Un avenir 
proche

   

L'avenir de panneaux solaires photovoltaïques

La première génération de panneaux photovoltaïques, mise au point il y a plus de 30 ans, était basée sur de plaques de silicium utilisées dans la production de processeurs. Les innovations dans le choix des matériaux et dans les procédés de fabrication ont permis d'augmenter de rendement des cellules régulièrement. La concentration de l'énergie solaire sur des cellules plus performantes est une autre voie de développement. Mais elle ne saurait pas répondre à la demande en croissance exponentielle du marché.

La seconde génération vit le jour il y a une décennie avec l’arrivée des premières cellules à couches minces. Cette technologie permet de couvrir de grandes surfaces avec des panneaux photovoltaïques flexibles et légers.

La troisième génération est issue de la nanotechnologie, les panneaux photovoltaïques ressemblent à celui des couches minces, mais les coûts de production sont plus faibles, car les cellules sont imprimées sur un support.

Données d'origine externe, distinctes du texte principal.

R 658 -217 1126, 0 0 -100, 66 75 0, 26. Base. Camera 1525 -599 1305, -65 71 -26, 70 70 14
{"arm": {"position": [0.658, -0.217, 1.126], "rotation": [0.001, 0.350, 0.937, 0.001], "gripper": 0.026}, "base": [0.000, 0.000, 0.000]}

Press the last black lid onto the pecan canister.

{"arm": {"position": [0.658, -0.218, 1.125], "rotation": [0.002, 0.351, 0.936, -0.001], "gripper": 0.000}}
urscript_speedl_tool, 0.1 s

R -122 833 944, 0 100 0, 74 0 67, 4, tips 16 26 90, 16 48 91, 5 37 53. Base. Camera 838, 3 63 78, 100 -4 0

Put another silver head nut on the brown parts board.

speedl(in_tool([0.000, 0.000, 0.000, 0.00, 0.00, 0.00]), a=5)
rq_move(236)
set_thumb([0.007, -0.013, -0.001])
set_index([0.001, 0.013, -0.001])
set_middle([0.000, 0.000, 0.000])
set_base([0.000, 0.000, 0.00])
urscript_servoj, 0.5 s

La production en masse, cent fois plus rapide que la méthode conventionnelle, risquerait bien de rendre les panneaux solaires accessibles à tous dans une avenir proche.

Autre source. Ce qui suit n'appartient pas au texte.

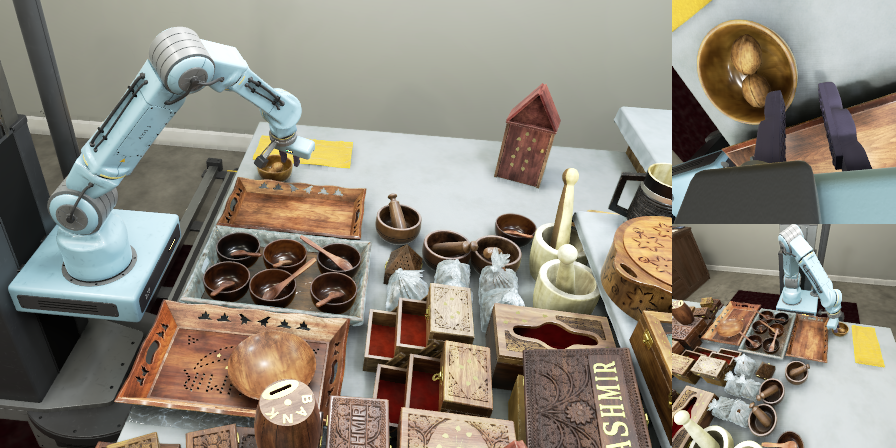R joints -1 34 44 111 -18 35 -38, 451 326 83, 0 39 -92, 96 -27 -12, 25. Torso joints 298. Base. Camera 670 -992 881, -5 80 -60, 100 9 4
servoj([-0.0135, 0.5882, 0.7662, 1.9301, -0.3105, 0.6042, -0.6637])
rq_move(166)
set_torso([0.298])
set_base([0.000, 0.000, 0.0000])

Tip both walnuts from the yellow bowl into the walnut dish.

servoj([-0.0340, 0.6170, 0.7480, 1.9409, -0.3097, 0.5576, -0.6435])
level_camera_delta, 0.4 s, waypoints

Le rendement des modules photovoltaïques est généralement moins de 16% pour les cellules monocristallines et polycristallines et moins de 10% pour les cellules amorphe, cependant de nouveaux produits avec des rendements beaucoup plus élevés sont dans une phase de recherche et de développement : les cellules solaires à base de silicium multicristallin ont montré un rendement pouvant atteindre les 20,3% et les cellules en couches minces produites à partir du disélénure de cuivre-iridium-gallium (CIGS) ont atteint 19,9% de rendement en laboratoire.

Sanyo commercialise un module photovoltaïque de 17,4%Sanyo Electric annonce le lancement à partir de décembre 2009, d'un nouveau module photovoltaïque dont le rendement obtenu serait de l'ordre 17,4%. 

L'entreprise japonaise prévoit de construire une usine de production de cellules pour la fin 2010, avec une capacité de 600 MW/an. Ces cellules nommées "Sanyo HIT" utilisent une technologie créant un modèle hybride composé d'un film de silicium amorphe recouvrant un substrat de silicium cristallin.

Grandes dimensions

solar pvEn attendant l'industrialisation des modules plus performants, certaines entreprises se lancent dans la fabrication de modules de grandes dimensions afin de baisser les coûts.

Le module EST460 de l'entreprise chinoise ENN a une superficie de 5,7 m2 et une puissance nominale de 460 Wc. La technologie PV en couches minces de silicium à jonction tandem donne un rendement d'environ 8%. Les modules vont servir d'abord pour la construction d'une centrale solaire de 5 MW en Mongolie intérieure. 

Module EST460 de ENN

La concentration

Un rendement de 40,7% a été atteint par l'entreprise américaine Spectrolab en 2006, avec une cellule "multi-jonction" composée de plusieurs couches différentes qui captent des parties distinctes du spectre solaire.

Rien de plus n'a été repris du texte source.